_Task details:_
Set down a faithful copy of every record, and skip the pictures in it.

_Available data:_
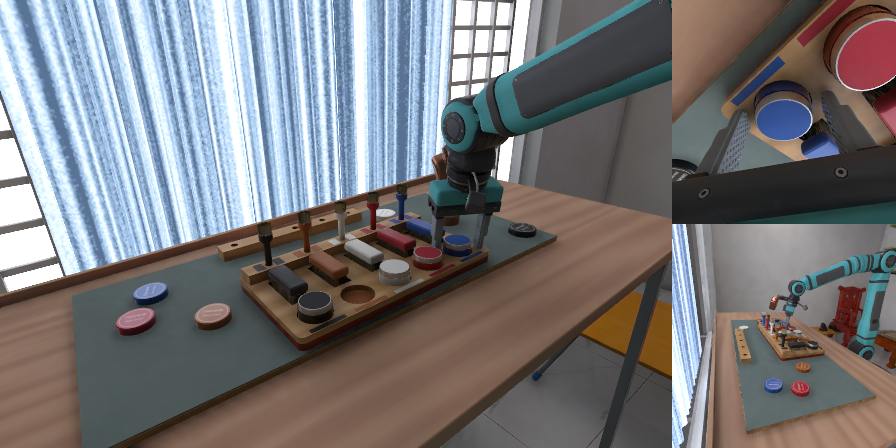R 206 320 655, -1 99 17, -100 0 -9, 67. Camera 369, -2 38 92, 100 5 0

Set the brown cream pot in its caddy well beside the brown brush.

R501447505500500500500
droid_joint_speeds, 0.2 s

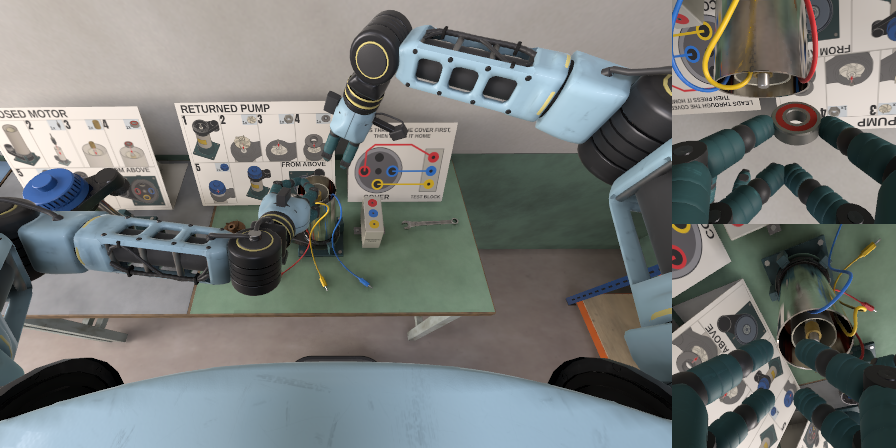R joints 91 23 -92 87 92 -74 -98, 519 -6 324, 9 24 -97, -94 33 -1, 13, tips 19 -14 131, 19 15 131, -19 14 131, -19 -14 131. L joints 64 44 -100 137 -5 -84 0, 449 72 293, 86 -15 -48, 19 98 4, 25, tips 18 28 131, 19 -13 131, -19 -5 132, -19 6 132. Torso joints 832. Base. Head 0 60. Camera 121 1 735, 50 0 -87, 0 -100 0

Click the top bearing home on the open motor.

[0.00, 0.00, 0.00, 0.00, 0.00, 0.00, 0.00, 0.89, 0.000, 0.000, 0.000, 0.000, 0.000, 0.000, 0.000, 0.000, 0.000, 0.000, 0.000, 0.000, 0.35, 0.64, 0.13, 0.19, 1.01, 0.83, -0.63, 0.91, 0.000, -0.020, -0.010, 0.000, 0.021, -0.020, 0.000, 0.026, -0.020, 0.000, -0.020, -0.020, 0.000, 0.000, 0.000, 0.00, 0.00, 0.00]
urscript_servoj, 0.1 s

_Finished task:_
R 206 320 655, -1 99 17, -100 0 -9, 67. Camera 369, -2 38 92, 100 5 0

Set the brown cream pot in its caddy well beside the brown brush.

R501447505500500500500
droid_joint_speeds, 0.2 s

R joints 91 23 -92 87 92 -74 -98, 519 -6 324, 9 24 -97, -94 33 -1, 13, tips 19 -14 131, 19 15 131, -19 14 131, -19 -14 131. L joints 64 44 -100 137 -5 -84 0, 449 72 293, 86 -15 -48, 19 98 4, 25, tips 18 28 131, 19 -13 131, -19 -5 132, -19 6 132. Torso joints 832. Base. Head 0 60. Camera 121 1 735, 50 0 -87, 0 -100 0

Click the top bearing home on the open motor.

[0.00, 0.00, 0.00, 0.00, 0.00, 0.00, 0.00, 0.89, 0.000, 0.000, 0.000, 0.000, 0.000, 0.000, 0.000, 0.000, 0.000, 0.000, 0.000, 0.000, 0.35, 0.64, 0.13, 0.19, 1.01, 0.83, -0.63, 0.91, 0.000, -0.020, -0.010, 0.000, 0.021, -0.020, 0.000, 0.026, -0.020, 0.000, -0.020, -0.020, 0.000, 0.000, 0.000, 0.00, 0.00, 0.00]
urscript_servoj, 0.1 s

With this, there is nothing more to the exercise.